Lost

      Comments Off on Lost

Prepare for a bit of ramble – but I wanted to share the photos as an accountability thing for me and possibly to help others struggling. I left out a lot of details because there are others that have newer and more helpful info – but if you have a question, please feel free to ask. You can contact me from the form.

Eight years ago I was prepping for bariatric surgery. Now, after all of it – would I recommend it? If you are serious about making a lifestyle change and if you are sure that you genuinely have put forth every effort and still are struggling. YES.

Otherwise, no. It is not a quick fix; it is not — let me repeat that IT IS NOT the easy way out.

I had the Gastric Bypass – Roux en Y in March 2011. In March 2010, we took a road trip to CA. We stopped along the way to visit friends. Between my weight and fibromyalgia, I had a mobility scooter. I was miserable if I had to walk more than 100 feet.  I had to miss out on several places because I couldn’t make the trek up the stairs or I would not fit in the tiny seats. Miserable I tell you.

When we returned from the trip, and I was sorting the images. I realized then, and there I had to do something!

I did a lot of research. I read books; I chatted with others who had the surgery and contacted a reputable surgeon. I was on my way. It took eight months from walking in the door for my first consult to surgery date. It was a whirlwind. I had psychiatric appointments; I had blood work, I had to meet with a support group. After the first two months of the intro to this process, I had to adhere to a weight loss plan. I had to be able to lose 25 lbs before I would be ready to go under the knife.

During that time I stuck to my plan – no matter how painful it was.  It was so hard to train myself to eat healthier foods when in the back of my head was that voice – “just order the milkshake, this is the LAST milkshake you will ever have” – “oh fries, yes please – this will be the LAST time I can have fries” — you get the idea.
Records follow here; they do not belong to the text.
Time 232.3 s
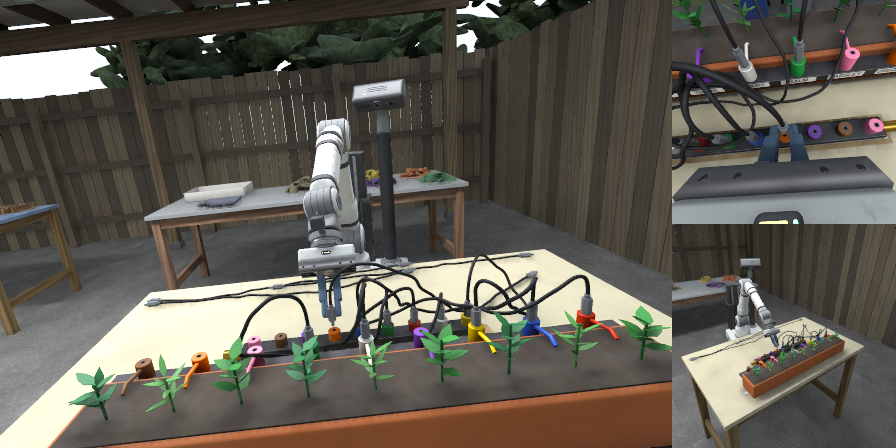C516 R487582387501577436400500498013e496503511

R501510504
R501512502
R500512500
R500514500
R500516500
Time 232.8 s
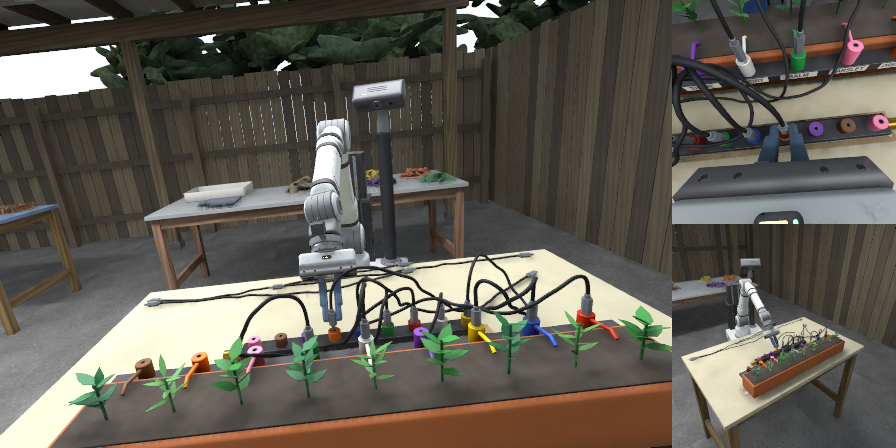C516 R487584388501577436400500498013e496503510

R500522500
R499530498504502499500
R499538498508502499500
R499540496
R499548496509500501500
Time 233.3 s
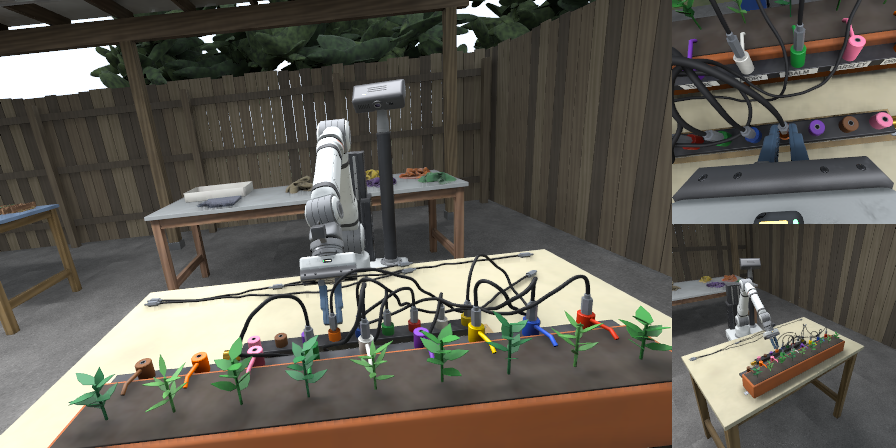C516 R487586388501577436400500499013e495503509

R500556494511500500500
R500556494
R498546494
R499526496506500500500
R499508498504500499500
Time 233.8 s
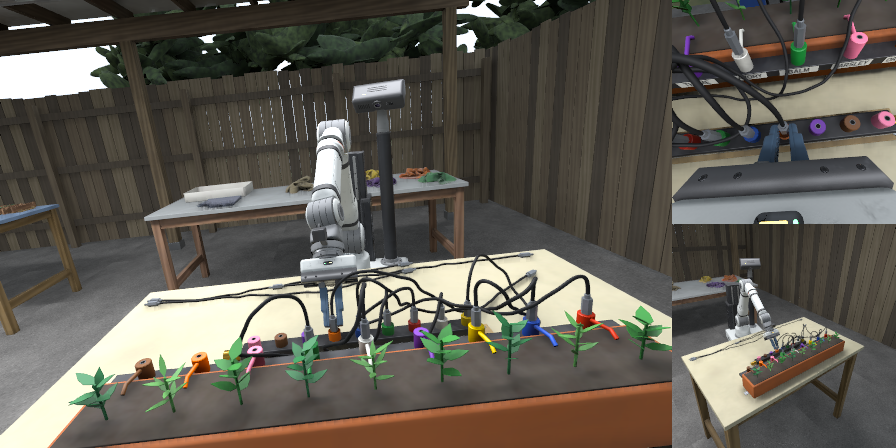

I was mourning the loss of comfort foods; I was trying to let go of the warm and fuzzy feelings you get when you are stuffing your mouth with grandma’s biscuits. It was a very trying time for me.

I was thankful that during my recovery, Michael cooked his food. It was the complete opposite of being tempted, the smells and visual cues of the food was just more than my newly sensitive stomach could bear.

It took me about six months to make my way up to being able to eat a small handful of food in one sitting.

Cut to 8 years later. I’ve learned my thinking I would never have delicious foods again was not only a major mental stressor, but it was also unnecessary; I have had fries and the rare milkshake. The key for me has been a drastic modification process. It helps that I don’t crave the same foods that I did before the surgery.  I have also learned that if I have a craving for a specific food, I let it linger for a bit and if it doesn’t go away after a few days, I let myself have it. It gives me comfort to know that if I want it that no food is off the table forever, and that has made binge mentality disappear.

I lost a lot of weight during the first 13 months – by 18 months I had lost 205 pounds – by the 3-year mark I had gained some back, and here at eight years, I am still under the goal weight set for me, and more importantly, I feel better. When I was in the 130s I was miserable every time I looked into the mirror. Sagging skin and I thought I looked sickly. In a short amount of time, I went from 24US jeans to 4US jeans. It was a whirlwind for sure.